The Trade-off for Price Controls: Are We Willing to Accept Fewer Medicines?

The United States leads the world in drug development and in ensuring that patients have broad access to new and curative therapies. Our system’s incentive structure supports research and development of these innovations, which, once they have been approved as safe and effective, have transformed the lives of patients with serious, chronic and sometimes life-threatening diseases.

Through this innovation, we have seen system improvements that range from better cancer treatments to better control of communicable and chronic diseases. For example, a 2019 study found that physicians attributed more than half of patient outcome improvements on the eight leading causes of death to innovative medicines, far more than any other intervention, including diagnostic testing, medical devices or surgical procedures.

Policymakers and the general public may not believe that imposing government price controls on prescription drugs will harm innovation. But the nonpartisan Congressional Budget Office estimates that price controls could lead to nearly 40 fewer drugs on the market in the next 20 years, and other research suggests an even greater reduction in the number of new drugs.

The research does not predict which drugs these would be or what diseases they would cure. So the question for policymakers and other health care stakeholders needs to be: which treatments and cures are worth giving up?

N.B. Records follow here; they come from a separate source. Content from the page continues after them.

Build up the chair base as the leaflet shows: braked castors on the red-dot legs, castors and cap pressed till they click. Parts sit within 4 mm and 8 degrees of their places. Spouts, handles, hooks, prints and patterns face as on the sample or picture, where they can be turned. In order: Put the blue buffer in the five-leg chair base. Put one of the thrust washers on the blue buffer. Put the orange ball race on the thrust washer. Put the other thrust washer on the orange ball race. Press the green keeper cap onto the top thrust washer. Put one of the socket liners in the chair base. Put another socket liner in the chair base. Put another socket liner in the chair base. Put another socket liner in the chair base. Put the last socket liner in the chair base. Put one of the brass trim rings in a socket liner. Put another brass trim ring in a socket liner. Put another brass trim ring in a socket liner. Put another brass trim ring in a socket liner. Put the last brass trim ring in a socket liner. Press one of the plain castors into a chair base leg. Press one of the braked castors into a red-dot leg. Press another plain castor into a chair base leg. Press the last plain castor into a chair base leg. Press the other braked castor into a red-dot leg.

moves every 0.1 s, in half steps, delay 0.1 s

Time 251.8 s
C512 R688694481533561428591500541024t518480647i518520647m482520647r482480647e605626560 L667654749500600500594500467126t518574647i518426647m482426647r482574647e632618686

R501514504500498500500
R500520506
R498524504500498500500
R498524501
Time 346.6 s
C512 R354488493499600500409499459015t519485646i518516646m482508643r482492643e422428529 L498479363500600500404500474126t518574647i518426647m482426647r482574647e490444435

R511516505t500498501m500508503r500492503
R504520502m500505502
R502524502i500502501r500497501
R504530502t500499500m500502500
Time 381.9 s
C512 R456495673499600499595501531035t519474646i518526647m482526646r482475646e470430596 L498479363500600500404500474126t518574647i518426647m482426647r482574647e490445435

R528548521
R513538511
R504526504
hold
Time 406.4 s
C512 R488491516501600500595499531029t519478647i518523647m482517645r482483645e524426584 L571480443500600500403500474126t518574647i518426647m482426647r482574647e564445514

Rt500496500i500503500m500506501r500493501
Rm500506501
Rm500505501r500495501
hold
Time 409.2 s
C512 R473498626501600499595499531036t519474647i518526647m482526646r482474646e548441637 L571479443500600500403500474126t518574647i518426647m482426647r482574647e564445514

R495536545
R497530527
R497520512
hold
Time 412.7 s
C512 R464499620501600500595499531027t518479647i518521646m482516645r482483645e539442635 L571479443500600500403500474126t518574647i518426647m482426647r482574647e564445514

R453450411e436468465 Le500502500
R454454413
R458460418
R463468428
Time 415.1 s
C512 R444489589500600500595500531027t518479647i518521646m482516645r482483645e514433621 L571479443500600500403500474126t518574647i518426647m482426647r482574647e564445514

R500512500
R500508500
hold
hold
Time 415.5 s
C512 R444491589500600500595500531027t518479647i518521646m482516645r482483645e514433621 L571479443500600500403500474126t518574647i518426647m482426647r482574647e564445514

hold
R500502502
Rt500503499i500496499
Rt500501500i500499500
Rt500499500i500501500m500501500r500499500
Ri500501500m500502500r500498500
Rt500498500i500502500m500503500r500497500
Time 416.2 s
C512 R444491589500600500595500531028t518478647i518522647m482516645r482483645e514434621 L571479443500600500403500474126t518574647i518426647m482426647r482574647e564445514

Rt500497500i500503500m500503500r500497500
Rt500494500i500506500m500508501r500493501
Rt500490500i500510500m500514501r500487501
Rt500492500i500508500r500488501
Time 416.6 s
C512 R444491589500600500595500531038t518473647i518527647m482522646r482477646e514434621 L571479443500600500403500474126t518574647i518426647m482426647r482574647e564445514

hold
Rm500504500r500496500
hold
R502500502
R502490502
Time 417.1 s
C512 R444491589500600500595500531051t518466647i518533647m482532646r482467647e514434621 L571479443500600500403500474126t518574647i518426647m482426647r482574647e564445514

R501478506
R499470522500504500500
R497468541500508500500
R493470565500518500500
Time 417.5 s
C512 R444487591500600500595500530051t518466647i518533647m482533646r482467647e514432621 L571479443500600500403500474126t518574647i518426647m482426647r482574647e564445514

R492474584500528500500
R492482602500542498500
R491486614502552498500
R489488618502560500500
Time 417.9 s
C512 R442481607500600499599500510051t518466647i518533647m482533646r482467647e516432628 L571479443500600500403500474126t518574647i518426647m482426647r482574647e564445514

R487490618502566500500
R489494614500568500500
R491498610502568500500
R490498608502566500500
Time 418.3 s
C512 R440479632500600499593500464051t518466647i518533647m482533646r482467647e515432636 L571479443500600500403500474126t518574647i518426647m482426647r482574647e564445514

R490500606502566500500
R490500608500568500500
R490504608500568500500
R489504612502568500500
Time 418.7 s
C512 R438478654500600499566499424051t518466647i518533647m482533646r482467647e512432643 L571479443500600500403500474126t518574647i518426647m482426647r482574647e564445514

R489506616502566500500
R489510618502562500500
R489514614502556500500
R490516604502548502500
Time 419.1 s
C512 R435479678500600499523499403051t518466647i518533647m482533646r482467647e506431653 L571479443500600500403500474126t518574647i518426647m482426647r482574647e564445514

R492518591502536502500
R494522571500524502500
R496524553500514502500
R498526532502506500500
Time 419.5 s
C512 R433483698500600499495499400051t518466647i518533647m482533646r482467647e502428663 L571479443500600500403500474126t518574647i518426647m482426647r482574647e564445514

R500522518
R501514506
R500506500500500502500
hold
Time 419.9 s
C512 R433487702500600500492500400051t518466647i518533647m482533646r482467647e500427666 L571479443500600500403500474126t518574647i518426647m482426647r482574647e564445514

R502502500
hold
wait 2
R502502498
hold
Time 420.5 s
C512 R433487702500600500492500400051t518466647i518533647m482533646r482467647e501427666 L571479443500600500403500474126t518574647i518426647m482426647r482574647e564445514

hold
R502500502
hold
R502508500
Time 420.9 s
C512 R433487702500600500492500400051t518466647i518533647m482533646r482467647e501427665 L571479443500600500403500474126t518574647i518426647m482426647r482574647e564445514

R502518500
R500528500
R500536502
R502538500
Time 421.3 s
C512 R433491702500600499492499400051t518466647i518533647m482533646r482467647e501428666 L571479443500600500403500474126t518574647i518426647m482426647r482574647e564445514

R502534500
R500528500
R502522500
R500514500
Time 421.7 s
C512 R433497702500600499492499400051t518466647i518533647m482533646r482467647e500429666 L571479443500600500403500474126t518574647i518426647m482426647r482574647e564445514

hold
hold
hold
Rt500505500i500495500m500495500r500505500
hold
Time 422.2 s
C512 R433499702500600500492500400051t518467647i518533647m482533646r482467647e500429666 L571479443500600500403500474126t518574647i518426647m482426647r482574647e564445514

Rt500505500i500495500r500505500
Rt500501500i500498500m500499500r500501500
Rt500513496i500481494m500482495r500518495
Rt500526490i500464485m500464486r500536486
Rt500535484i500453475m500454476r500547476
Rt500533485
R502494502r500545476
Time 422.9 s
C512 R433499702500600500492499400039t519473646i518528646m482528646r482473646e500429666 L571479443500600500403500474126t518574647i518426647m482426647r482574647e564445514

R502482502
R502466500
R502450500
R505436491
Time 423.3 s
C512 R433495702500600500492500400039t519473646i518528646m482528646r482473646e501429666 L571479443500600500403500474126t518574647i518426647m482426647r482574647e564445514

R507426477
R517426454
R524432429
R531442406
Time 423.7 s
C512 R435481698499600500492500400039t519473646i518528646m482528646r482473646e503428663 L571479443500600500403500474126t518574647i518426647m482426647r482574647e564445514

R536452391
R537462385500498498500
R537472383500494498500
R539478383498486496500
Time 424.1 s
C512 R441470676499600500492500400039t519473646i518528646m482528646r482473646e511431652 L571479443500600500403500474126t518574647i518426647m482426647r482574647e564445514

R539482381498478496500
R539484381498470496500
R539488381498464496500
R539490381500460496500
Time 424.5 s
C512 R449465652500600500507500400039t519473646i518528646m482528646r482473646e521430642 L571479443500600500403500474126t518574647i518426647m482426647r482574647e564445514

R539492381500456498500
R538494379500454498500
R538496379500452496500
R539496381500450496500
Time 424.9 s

We already know that regulating biopharmaceutical innovation incentives presents long-term trade-offs for patient health. Recent research on budget caps, for example, showed that capping spending at the pharmaceutical level, compared to aggregate budget caps, led to worse health outcomes for eight of the most commonly occurring conditions including ischemic heart disease, asthma and rheumatoid arthritis.

We risk real long-term damage to patient health if policies hurt a healthy innovation infrastructure. We can and should strike a balance between innovation and efficient spending, and our policies should ensure that resources are being invested in treatments, procedures and public health efforts that bring the most value to patients.

Conversely, this effort would mean discouraging spending on care that is shown to be of lesser value. Unnecessary, inefficient services waste $340 billion of the $2.6 trillion we spend on health care in the U.S., a significant sum. Spending on services like vitamin D screening tests, prostate-specific antigen (PSA) screening for men 75 years old or older, and diagnostic testing and imaging for low-risk patients before low-risk surgery are just some examples of care that could be largely avoided.

It is certainly true that patients are facing serious affordability challenges when it comes to paying for all health care treatment, not just medicines. The main culprit is our outdated payment and delivery system. We are developing transformative medicines, but insurance benefit design, in addition to failing to promote value-based care, is not keeping up with how to reimburse for these medicines.

Sustaining and improving patient health should be the goal of policymakers and every health care stakeholder. Maintaining incentives for innovation that promote high-value care, care that makes real progress against life-threatening diseases and life-challenging chronic conditions, should be a top priority.

On May 26, I will be joining experts from academia and other industries in a webinar to explore the tradeoffs between price controls and access and innovation. This webinar, hosted by the Council for Affordable Health Coverage, will focus on specific policy proposals that either directly or indirectly control the price of drugs, including international reference pricing, price inflation rebates and Medicare benefit redesign, among others.

As the conversation continues around how the current administration will approach drug pricing policy, understanding the implications of these policies is of critical importance.